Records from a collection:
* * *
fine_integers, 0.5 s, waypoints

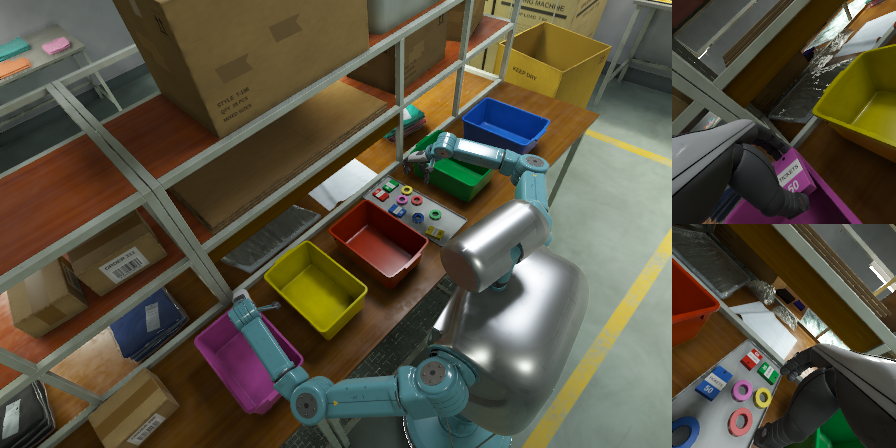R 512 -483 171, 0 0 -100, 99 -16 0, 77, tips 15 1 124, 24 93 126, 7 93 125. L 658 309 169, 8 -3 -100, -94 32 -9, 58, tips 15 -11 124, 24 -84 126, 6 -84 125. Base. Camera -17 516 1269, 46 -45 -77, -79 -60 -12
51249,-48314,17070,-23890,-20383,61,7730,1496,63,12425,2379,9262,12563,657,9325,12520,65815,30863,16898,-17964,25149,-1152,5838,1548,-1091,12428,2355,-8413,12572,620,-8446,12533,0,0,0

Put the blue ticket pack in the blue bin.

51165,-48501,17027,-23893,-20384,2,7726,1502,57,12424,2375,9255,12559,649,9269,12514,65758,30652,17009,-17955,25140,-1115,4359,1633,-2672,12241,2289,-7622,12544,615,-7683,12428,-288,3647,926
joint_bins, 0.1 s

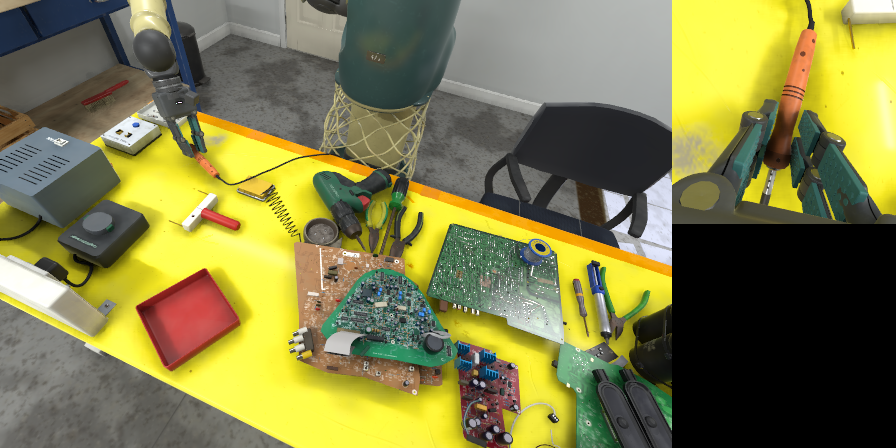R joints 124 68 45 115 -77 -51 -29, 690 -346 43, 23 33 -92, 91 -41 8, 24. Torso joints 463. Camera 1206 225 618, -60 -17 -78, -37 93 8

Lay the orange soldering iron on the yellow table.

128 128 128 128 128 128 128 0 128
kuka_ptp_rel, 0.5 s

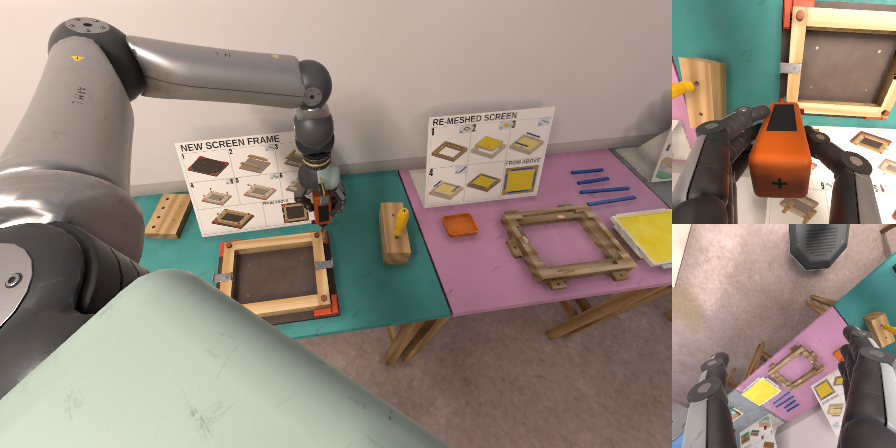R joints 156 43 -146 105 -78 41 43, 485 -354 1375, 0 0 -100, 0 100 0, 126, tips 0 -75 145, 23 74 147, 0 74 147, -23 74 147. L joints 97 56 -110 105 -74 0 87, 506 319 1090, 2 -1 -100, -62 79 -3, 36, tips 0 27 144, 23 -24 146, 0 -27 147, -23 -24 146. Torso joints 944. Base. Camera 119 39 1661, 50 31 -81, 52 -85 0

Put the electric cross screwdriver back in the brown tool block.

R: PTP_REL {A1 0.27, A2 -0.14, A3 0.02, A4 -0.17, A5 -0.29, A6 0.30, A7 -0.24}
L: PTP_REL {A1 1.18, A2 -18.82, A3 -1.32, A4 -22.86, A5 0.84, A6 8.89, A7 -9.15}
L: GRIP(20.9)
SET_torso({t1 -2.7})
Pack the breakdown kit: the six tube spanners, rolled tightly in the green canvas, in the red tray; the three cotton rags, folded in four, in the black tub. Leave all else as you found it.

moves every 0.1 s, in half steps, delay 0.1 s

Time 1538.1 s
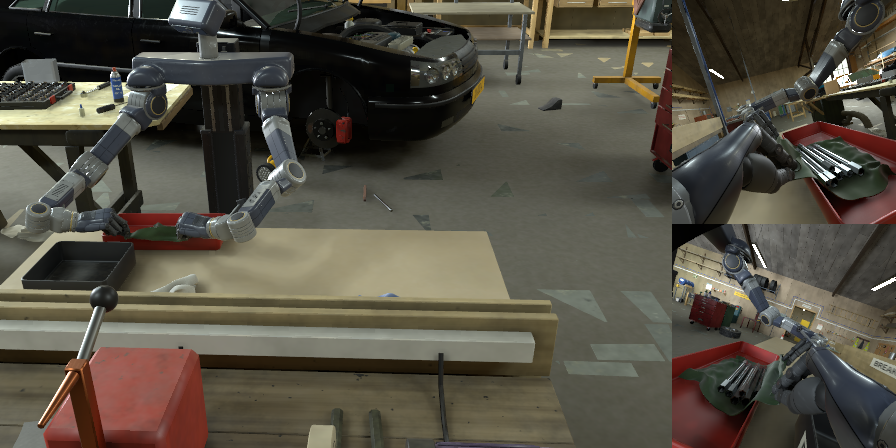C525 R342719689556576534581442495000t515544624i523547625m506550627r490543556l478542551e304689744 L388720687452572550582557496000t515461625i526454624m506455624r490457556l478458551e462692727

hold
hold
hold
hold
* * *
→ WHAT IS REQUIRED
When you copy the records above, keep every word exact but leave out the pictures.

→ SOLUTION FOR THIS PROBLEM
fine_integers, 0.5 s, waypoints

R 512 -483 171, 0 0 -100, 99 -16 0, 77, tips 15 1 124, 24 93 126, 7 93 125. L 658 309 169, 8 -3 -100, -94 32 -9, 58, tips 15 -11 124, 24 -84 126, 6 -84 125. Base. Camera -17 516 1269, 46 -45 -77, -79 -60 -12
51249,-48314,17070,-23890,-20383,61,7730,1496,63,12425,2379,9262,12563,657,9325,12520,65815,30863,16898,-17964,25149,-1152,5838,1548,-1091,12428,2355,-8413,12572,620,-8446,12533,0,0,0

Put the blue ticket pack in the blue bin.

51165,-48501,17027,-23893,-20384,2,7726,1502,57,12424,2375,9255,12559,649,9269,12514,65758,30652,17009,-17955,25140,-1115,4359,1633,-2672,12241,2289,-7622,12544,615,-7683,12428,-288,3647,926
joint_bins, 0.1 s

R joints 124 68 45 115 -77 -51 -29, 690 -346 43, 23 33 -92, 91 -41 8, 24. Torso joints 463. Camera 1206 225 618, -60 -17 -78, -37 93 8

Lay the orange soldering iron on the yellow table.

128 128 128 128 128 128 128 0 128
kuka_ptp_rel, 0.5 s

R joints 156 43 -146 105 -78 41 43, 485 -354 1375, 0 0 -100, 0 100 0, 126, tips 0 -75 145, 23 74 147, 0 74 147, -23 74 147. L joints 97 56 -110 105 -74 0 87, 506 319 1090, 2 -1 -100, -62 79 -3, 36, tips 0 27 144, 23 -24 146, 0 -27 147, -23 -24 146. Torso joints 944. Base. Camera 119 39 1661, 50 31 -81, 52 -85 0

Put the electric cross screwdriver back in the brown tool block.

R: PTP_REL {A1 0.27, A2 -0.14, A3 0.02, A4 -0.17, A5 -0.29, A6 0.30, A7 -0.24}
L: PTP_REL {A1 1.18, A2 -18.82, A3 -1.32, A4 -22.86, A5 0.84, A6 8.89, A7 -9.15}
L: GRIP(20.9)
SET_torso({t1 -2.7})
Pack the breakdown kit: the six tube spanners, rolled tightly in the green canvas, in the red tray; the three cotton rags, folded in four, in the black tub. Leave all else as you found it.

moves every 0.1 s, in half steps, delay 0.1 s

Time 1538.1 s
C525 R342719689556576534581442495000t515544624i523547625m506550627r490543556l478542551e304689744 L388720687452572550582557496000t515461625i526454624m506455624r490457556l478458551e462692727

hold
hold
hold
hold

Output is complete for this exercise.